This article will begin to work with images, by performing arithmetic operations on them.
In order to follow the examples in this article you must have installed opencv library for Python. For those who have not yet done so I highly recommend you follow the instructions in the following article
- OpenCV 3.0 & Python – Installation on Raspberry (Raspbian)
- OpenCV 3.0 & Python – Load, View and Save images on Raspberry
- OpenCV 3.0 & Python – Drawing shapes and text on images
The following examples are all run on Raspberry Pi 3 Model B
Open a terminal session and make starting the virtual environment where you installed OpenCV 3.0 for Python.
$ source ~/.profile $ workon cv (cv) $
Create a draw03.py file with a text editor.
$ nano draw03.py
and copy the following code
import numpy as np import cv2 as cv img1 = cv.imread('logos.jpg') cv.imshow('Draw03',img1) cv.waitKey(0)
This will be the starting number of the following examples. Before you run it, download the image files in the following figure if you have not already done so. Save it as logos.jpg.
In addition to carrying out the examples in this article you will need to use another image file. Download the following image and save it as arduino.jpg.
If you run the code you will get a window containing the logos.jpg image.
$ python draw03.py
Elementary operations on images
The basic operation to use two images is addition. You can make the addition of two images with the cv2.add() function. The result obtained will be the combination of the two images. Important to add that the two images must match perfectly in size.
img2 = cv.imread('arduino.jpg') img = cv.add(img1,img2) cv.imshow('Draw03',img)

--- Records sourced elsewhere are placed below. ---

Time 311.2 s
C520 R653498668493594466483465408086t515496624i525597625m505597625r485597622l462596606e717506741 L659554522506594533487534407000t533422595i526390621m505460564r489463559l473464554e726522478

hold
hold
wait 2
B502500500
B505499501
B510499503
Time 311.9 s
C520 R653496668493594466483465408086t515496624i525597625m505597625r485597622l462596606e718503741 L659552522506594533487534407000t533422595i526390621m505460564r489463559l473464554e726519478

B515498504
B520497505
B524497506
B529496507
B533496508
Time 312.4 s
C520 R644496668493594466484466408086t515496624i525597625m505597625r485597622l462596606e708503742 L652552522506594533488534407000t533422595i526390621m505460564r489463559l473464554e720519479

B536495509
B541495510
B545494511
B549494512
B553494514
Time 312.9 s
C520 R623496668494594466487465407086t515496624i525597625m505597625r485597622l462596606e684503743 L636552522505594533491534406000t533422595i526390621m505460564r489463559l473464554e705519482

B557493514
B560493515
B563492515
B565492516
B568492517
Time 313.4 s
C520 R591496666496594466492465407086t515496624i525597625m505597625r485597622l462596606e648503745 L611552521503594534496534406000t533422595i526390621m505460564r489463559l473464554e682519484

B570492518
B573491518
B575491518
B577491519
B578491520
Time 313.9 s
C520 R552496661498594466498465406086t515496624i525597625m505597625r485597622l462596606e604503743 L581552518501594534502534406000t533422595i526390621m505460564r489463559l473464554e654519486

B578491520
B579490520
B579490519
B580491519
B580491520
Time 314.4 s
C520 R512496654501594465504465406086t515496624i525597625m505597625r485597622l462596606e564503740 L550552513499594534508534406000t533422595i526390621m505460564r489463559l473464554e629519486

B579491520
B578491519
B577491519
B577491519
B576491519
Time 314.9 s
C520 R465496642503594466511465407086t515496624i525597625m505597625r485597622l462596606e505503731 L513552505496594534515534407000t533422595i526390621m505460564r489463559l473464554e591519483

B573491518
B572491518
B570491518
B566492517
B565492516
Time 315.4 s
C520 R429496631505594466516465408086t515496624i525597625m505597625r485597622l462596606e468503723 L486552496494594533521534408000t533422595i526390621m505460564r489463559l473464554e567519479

By running the program, you will receive a combination of the two images. Unfortunately, the effect is not very appealing.
The result is not quite what we expected. The prevalence of white is in fact the result of the simple arithmetic sum of the three RGB values, which is calculated for each individual pixel.
In fact, you know that each of the three RGB components takes values from 0 to 255. So if the sum of the values of a given pixel is greater than 255 (which is quite likely) the value will still be 255. So the simple task of adding the images does not lead to an image which is the merger of the two, but the progressive shift gradually more and more towards the white.
Later you will see how the concept of addition of two images is to create a new image that is half of the two (it is not the arithmetic sum).
You can do the same reasoning by subtracting two images. This operation can be performed with the cv2.subtract() function. This time we would expect an image that will tend more and more towards the black. Replace the cv2.add() function with this.
img = cv.subtract(img1, img2)
By running the program you will find a picture tending to the darkness … (even if you do not see much).
Attention, this effect will be seen better by writing
img = cv.subtract(img2, img1)
and you get a more blackish image. However, this is useful to know that the order of the operators is important for the result.
More concretely, you have already seen that an img object created by following the OpenCV library is nothing more than an array of arrays that respond perfectly to the canons of NumPy. So you can use the operations between matrices provided by NumPy, such as the addition of matrices. But be careful, the result will certainly not be the same …
img = img1 + img2
In fact, the cv2.add functions () and cv2.subtract () deal to maintain the values between 0 and 255, regardless of the value of the operators. If the sum exceeds 255 the result would be 255. The same thing if the removal would produce a negative value, the result would be 0. Instead of numpy arithmetic operations do not have this feature.
In the previous example you saw that the addition or subtraction of two images does not produce an intermediate image between the two, but the result of tending the coloration toward whites or to blacks.
The correct operation is called blending. That is, you can consider the operation of superimposing the two images one above the other, making the one placed above gradually more and more transparent. By adjusting the transparency gradually you get gradually a mixture of the two images, creating a new one that is the intermediate.
The blending operation does not correspond to the simple addition, but the formula corresponds to the following equation.
img = α ⋅ img1 + (1 – α ) ⋅ img2 with 0 ≥ α ≥ 1
As you can see the two images have two numerical coefficients that take values between 0 and 1. With the growth of the α value you will have a smooth transition from the first image to the second image.
The OpenCV library allows the operation of blending and provides the cv2.addWeighted () function in this regard.
Let’s say you want the intermediate image between the previous two, then you will need to write
img = cv.addWeighted(img1, 0.5, img2, 0.5, 0)
The result will be like the following picture.
In this article you’ve seen how to properly add two images through the image blending. Other posts on the OpenCV library will show you many other operations to be applied to images, gradually discovering the wonderful world of images analysis.